Department of Pediatrics, Yale University School of Medicine, New Haven, CT 06520-8064, USA.
N Engl J Med. 1997 Feb 27;336(9):597-604. doi: 10.1056/NEJM199702273360901.
Neonates with pulmonary hypertension have been treated with inhaled nitric oxide because of studies suggesting that it is a selective pulmonary vasodilator. We conducted a randomized, multicenter, controlled trial to determine whether inhaled nitric oxide would reduce mortality or the initiation of extracorporeal membrane oxygenation in infants with hypoxic respiratory failure.
Infants born after a gestation of > or =34 weeks who were 14 days old or less, had no structural heart disease, and required assisted ventilation and whose oxygenation index was 25 or higher on two measurements were eligible for the study. The infants were randomly assigned to receive nitric oxide at a concentration of 20 ppm or 100 percent oxygen (as a control). Infants whose partial pressure of arterial oxygen (PaO2) increased by 20 mm Hg or less after 30 minutes were studied for a response to 80-ppm nitric oxide or control gas.
The 121 infants in the control group and the 114 in the nitric oxide group had similar base-line clinical characteristics. Sixty-four percent of the control group and 46 percent of the nitric oxide group died within 120 days or were treated with extracorporeal membrane oxygenation (P=0.006). Seventeen percent of the control group and 14 percent of the nitric oxide group died (P not significant), but significantly fewer in the nitric oxide group received extracorporeal membrane oxygenation (39 percent vs. 54 percent, P=0.014). The nitric oxide group had significantly greater improvement in PaO2 (increase, 58.2+/-85.2 mm Hg, vs. 9.7+/-51.7 mm Hg in the controls; P<0.001) and in the oxygenation index (a decrease of 14.1+/-21.1, vs. an increase of 0.8+/-21.1 in the controls; P<0.001). The study gas was not discontinued in any infant because of toxicity.

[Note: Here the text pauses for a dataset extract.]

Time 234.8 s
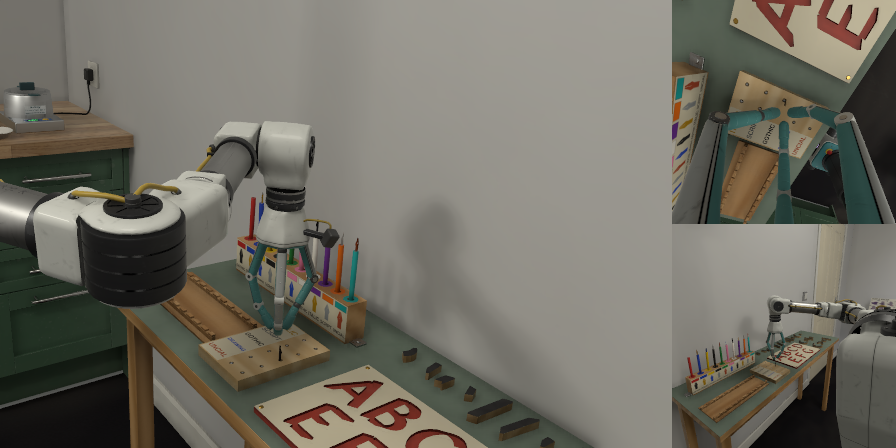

Nitric oxide therapy reduced the use of extracorporeal membrane oxygenation, but had no apparent effect on mortality in critically ill infants with hypoxic respiratory failure.
由于研究表明吸入一氧化氮是一种选择性肺血管扩张剂,患有肺动脉高压的新生儿一直采用吸入一氧化氮进行治疗。我们进行了一项随机、多中心、对照试验,以确定吸入一氧化氮是否会降低患有低氧性呼吸衰竭婴儿的死亡率或体外膜肺氧合的启用率。
孕周≥34周、年龄在14天及以下、无结构性心脏病、需要辅助通气且两次测量时氧合指数为25或更高的婴儿符合研究条件。婴儿被随机分配接受浓度为20 ppm的一氧化氮或100%氧气(作为对照)。30分钟后动脉血氧分压(PaO2)升高20 mmHg或更低的婴儿,研究其对80 ppm一氧化氮或对照气体的反应。
对照组的121名婴儿和一氧化氮组的114名婴儿具有相似的基线临床特征。对照组64%的婴儿和一氧化氮组46%的婴儿在120天内死亡或接受了体外膜肺氧合治疗(P = 0.006)。对照组17%的婴儿和一氧化氮组14%的婴儿死亡(P无统计学意义),但一氧化氮组接受体外膜肺氧合治疗的婴儿明显较少(39%对54%,P = 0.014)。一氧化氮组的PaO2改善明显更大(增加58.2±85.2 mmHg,而对照组为9.7±51.7 mmHg;P<0.001),氧合指数也明显改善(降低14.1±21.1,而对照组增加0.8±21.1;P<0.001)。没有任何婴儿因毒性而停止使用研究气体。
一氧化氮疗法减少了体外膜肺氧合的使用,但对患有低氧性呼吸衰竭的重症婴儿的死亡率没有明显影响。